The cat is back. Her feeding tube is out and she's recovering really, really well. My heart, however, is now in for some serious stress testing, apparently.
Aaaand, had you been subbed into my newsletter, you'd know all of this already because I just sent out a newsletter (the third in like three years) this past week. This is to say that when it comes to email lists and newsletters, I'm a learner, not a master. My email list is tiny. As in double digits tiny.
Finding how to subscribe to my email list is probably more difficult than it should be. KAK's excellent write up made that plain to me. Also plain to me is that getting my sign up put up as easily as Marshall did his? Yeah. It's not a thing. I have no way to grab my sign up box and put it where I want it. I have to send you to the Contact page on my website. Not sure why mine is coded that way. Dumb. But there you go. I will be asking my web mistress, I assure you.
My main issue with the whole newsletter/email list thing is that I have no earthly clue what to say. Ever. So my newsletter subscribers are mostly people who already know me from other endeavors - the international cat fancier's list I belong to, for example. So yes. My cats star in my newsletters. Kinda like they do everything else. As a result, I haven't ever really pushed for email sign ups.
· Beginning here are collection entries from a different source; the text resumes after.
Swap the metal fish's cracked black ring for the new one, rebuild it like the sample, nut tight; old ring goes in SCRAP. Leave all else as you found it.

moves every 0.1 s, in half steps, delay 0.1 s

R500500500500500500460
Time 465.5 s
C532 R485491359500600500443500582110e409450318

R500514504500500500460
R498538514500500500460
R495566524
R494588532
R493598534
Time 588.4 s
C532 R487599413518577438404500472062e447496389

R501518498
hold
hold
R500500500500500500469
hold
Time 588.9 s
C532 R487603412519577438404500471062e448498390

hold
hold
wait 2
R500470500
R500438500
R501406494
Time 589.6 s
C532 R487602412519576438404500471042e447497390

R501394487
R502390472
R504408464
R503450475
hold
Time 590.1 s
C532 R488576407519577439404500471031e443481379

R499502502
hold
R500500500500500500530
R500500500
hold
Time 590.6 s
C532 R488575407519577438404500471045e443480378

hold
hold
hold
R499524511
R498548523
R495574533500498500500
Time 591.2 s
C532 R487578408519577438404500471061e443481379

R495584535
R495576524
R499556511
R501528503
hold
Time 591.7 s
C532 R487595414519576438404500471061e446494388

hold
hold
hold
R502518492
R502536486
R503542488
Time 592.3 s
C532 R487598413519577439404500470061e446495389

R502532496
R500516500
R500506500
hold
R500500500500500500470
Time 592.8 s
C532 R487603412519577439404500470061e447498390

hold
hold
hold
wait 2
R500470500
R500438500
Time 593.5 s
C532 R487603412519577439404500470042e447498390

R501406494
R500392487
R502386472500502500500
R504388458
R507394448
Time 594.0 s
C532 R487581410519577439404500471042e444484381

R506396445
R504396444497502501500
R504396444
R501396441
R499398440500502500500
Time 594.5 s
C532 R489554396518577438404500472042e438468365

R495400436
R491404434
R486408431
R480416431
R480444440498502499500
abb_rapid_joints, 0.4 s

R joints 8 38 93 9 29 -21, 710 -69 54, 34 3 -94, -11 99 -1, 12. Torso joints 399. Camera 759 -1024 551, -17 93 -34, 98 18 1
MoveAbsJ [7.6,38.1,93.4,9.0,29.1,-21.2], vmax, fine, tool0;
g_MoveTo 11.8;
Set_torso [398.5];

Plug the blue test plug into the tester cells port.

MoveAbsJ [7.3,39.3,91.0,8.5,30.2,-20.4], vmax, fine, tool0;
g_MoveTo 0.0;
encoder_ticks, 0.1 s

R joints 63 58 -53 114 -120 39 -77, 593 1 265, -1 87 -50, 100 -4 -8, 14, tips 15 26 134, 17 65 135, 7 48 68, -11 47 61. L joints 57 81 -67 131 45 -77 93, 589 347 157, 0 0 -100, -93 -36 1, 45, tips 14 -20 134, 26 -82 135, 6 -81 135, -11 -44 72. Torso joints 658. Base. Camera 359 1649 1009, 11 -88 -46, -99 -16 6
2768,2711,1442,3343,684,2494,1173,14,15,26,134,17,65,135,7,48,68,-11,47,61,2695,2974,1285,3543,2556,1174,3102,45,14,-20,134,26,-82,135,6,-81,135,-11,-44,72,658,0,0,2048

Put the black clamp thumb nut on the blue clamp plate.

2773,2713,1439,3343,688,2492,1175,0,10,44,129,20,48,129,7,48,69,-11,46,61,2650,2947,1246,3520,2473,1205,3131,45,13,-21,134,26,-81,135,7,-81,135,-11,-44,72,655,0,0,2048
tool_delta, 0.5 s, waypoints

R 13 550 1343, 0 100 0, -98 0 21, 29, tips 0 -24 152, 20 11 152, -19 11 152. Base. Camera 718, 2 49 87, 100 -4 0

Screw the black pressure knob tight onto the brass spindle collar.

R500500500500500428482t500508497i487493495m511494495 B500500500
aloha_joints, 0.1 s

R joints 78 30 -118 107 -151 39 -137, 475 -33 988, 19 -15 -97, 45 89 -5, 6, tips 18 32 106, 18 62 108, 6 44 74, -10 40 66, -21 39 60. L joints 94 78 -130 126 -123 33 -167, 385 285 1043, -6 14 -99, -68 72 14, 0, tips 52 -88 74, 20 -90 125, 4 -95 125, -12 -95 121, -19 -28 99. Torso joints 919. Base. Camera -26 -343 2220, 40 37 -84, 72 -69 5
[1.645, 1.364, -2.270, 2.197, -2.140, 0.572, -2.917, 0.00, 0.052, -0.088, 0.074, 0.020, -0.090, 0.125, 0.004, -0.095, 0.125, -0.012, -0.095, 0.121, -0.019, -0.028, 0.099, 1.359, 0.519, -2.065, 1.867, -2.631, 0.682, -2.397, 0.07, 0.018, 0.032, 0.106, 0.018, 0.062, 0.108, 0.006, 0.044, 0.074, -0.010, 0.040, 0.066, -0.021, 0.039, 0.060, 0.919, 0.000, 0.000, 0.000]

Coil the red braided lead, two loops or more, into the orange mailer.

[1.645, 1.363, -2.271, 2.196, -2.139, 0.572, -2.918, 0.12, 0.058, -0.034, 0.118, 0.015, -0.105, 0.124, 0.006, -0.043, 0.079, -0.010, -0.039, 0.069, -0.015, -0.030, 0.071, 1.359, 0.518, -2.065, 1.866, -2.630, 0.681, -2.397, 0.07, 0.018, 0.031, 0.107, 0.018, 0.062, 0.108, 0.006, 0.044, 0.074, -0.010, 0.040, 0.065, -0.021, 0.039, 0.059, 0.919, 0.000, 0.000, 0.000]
The other issue is that I am scattered across a wide array of genres. SFR. UF. Fantasy. Paranormal Romance. In no case have any of my series been completed past two books. Usually, in a push for email sign ups, an author has something to offer - a free book, short, novella, something. And I do. But it is the sole example of sword and sorcery that I've written. So it's an odd lead-in to the rest of my list, right?
Sigh.
I think if we want to be really straight here, this is me. Drowning in all I do not know.